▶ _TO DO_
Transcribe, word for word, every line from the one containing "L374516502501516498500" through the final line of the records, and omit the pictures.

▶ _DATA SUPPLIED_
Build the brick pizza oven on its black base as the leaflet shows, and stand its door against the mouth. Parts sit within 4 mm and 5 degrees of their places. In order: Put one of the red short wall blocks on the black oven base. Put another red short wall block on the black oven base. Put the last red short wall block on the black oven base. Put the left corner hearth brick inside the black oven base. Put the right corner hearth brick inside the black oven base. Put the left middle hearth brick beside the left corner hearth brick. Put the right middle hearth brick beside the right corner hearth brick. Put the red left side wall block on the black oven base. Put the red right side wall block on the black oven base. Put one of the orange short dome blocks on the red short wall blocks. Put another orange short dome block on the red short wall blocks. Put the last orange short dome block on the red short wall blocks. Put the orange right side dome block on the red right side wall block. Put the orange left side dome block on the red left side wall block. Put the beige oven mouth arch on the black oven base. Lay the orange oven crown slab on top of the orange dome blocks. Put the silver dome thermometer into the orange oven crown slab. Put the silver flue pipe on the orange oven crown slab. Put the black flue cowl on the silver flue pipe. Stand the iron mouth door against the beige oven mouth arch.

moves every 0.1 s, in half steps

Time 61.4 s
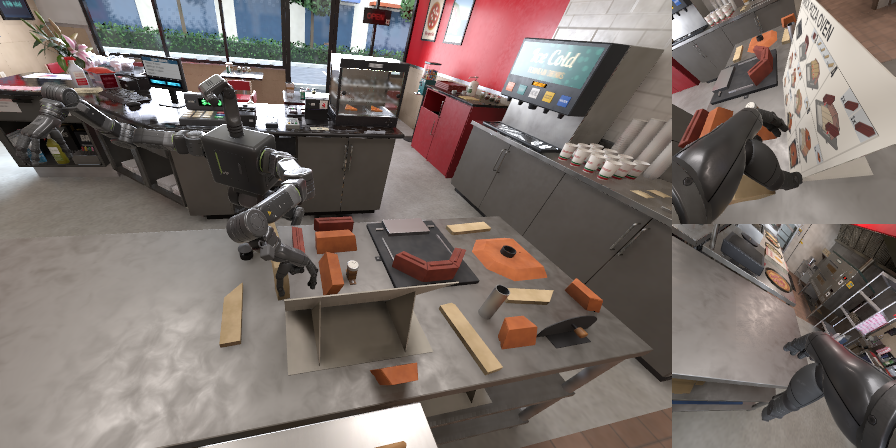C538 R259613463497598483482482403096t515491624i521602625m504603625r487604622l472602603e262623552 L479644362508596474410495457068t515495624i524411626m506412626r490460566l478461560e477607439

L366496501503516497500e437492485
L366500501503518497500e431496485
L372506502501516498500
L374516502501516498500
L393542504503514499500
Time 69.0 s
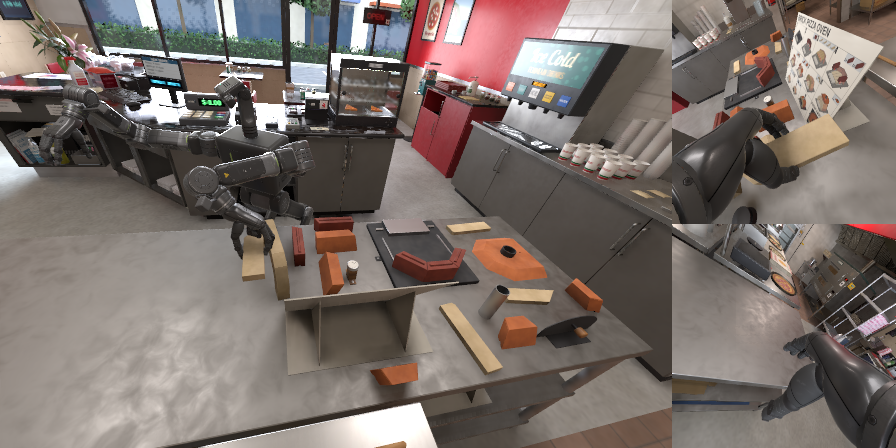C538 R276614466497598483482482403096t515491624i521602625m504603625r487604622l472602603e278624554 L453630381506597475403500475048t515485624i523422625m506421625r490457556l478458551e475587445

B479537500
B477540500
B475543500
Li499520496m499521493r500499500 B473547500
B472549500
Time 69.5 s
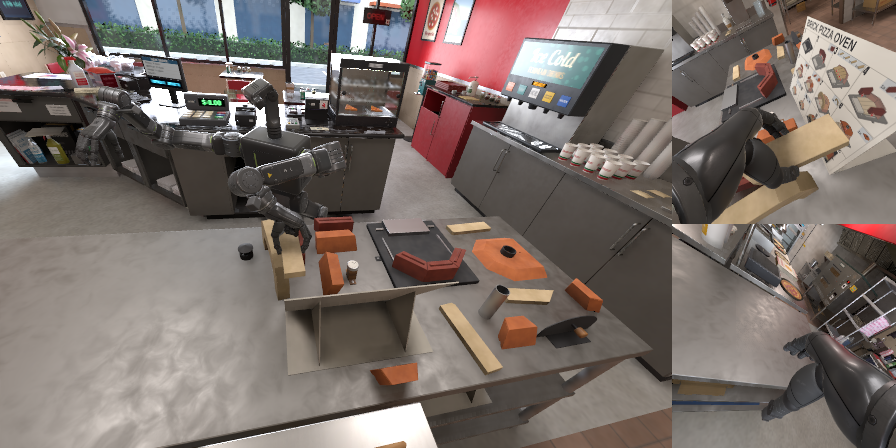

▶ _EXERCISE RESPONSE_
L374516502501516498500
L393542504503514499500
Time 69.0 s
C538 R276614466497598483482482403096t515491624i521602625m504603625r487604622l472602603e278624554 L453630381506597475403500475048t515485624i523422625m506421625r490457556l478458551e475587445

B479537500
B477540500
B475543500
Li499520496m499521493r500499500 B473547500
B472549500
Time 69.5 s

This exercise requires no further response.